The Russian Defense Ministry also said today that the Russian Armed Forces have established full control over the city of Melitopol, near the Sea of Azov.
“The Russian military is taking all measures to ensure the safety of civilians and exclude provocations by Ukrainian special services and nationalists,” it said in a statement.

What happens in Kiev

Saturday dawned in Ukraine with reports of heavy fighting in Kiev.

According to a post on the Facebook page of the Armed Forces of Ukraine, “heavy battles are taking place” in the Vasylkiv area of the city.

The publication adds that an “active combat” is unfolding on the streets of the capital.

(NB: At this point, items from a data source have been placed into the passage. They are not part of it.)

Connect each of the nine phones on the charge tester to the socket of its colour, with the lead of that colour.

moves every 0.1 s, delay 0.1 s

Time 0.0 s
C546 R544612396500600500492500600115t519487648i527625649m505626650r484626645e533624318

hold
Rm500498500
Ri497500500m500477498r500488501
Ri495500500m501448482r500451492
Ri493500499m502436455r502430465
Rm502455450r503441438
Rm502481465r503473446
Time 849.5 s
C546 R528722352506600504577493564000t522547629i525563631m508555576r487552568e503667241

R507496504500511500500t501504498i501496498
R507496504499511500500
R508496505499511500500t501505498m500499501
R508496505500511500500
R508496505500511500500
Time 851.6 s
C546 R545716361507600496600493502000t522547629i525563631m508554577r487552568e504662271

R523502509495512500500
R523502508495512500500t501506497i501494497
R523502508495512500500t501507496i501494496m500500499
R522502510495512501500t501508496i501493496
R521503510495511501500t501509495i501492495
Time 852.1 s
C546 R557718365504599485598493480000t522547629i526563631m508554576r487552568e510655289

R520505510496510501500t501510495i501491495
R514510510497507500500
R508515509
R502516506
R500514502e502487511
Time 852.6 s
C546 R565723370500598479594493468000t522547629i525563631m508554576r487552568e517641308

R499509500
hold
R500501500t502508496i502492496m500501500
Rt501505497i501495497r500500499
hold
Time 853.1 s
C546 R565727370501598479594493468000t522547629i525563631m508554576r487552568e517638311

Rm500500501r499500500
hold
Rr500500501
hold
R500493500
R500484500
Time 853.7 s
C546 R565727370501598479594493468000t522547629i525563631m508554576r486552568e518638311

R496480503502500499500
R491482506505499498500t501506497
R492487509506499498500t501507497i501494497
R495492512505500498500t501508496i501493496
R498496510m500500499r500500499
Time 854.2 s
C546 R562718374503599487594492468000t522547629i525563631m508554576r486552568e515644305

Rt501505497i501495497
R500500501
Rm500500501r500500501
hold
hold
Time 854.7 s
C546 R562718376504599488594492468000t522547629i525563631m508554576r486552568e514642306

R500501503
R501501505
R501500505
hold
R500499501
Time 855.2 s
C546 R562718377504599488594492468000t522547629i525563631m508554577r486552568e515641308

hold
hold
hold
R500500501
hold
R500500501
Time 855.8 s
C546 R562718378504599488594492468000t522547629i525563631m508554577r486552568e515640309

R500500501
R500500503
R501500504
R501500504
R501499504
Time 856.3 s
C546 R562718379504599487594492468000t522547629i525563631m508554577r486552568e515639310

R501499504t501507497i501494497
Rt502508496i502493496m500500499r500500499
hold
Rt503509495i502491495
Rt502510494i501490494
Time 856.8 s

The Kiev government also confirmed the fighting in an earlier statement and warned residents to stay in shelters and not approach windows or balconies.

Reports from Kiev journalists on social media also suggest that clashes broke out in the streets.

Have been reported more than 50 explosions and machine gun fire in the capital, according to the newspaper Kyiv Independent.

Meanwhile, Ukraine’s armed forces added that its troops shot down several Russian “enemy targets” on Friday and also prevented Russian troops from taking any of Ukraine’s cities.

Fear beyond the capital

Fear and precautions are not unique to Kiev.

“I write these lines from a bomb shelter several floors underground next to a crowd of people, four dogs and a rabbit as a pet,” sarah Rainsford, the BBC’s Eastern Europe correspondent, said sarah rainsford, from the Ukrainian city of Dnipro, the country’s fourth largest.

“The hotel staff rushed past and banging on the doors shortly after midnight before taking us downstairs at high speed.

“Before, we had visited Hanna Syva and her family in a giant apartment block across the street,” he says.

“Hanna is a mother of two and seems optimistic, but she admits she’s smiling so she doesn’t worry her children,” Rainsford explains.

“Yesterday they cried, they’re very nervous, so I can’t afford to be afraid,” Hanna tells the reporter.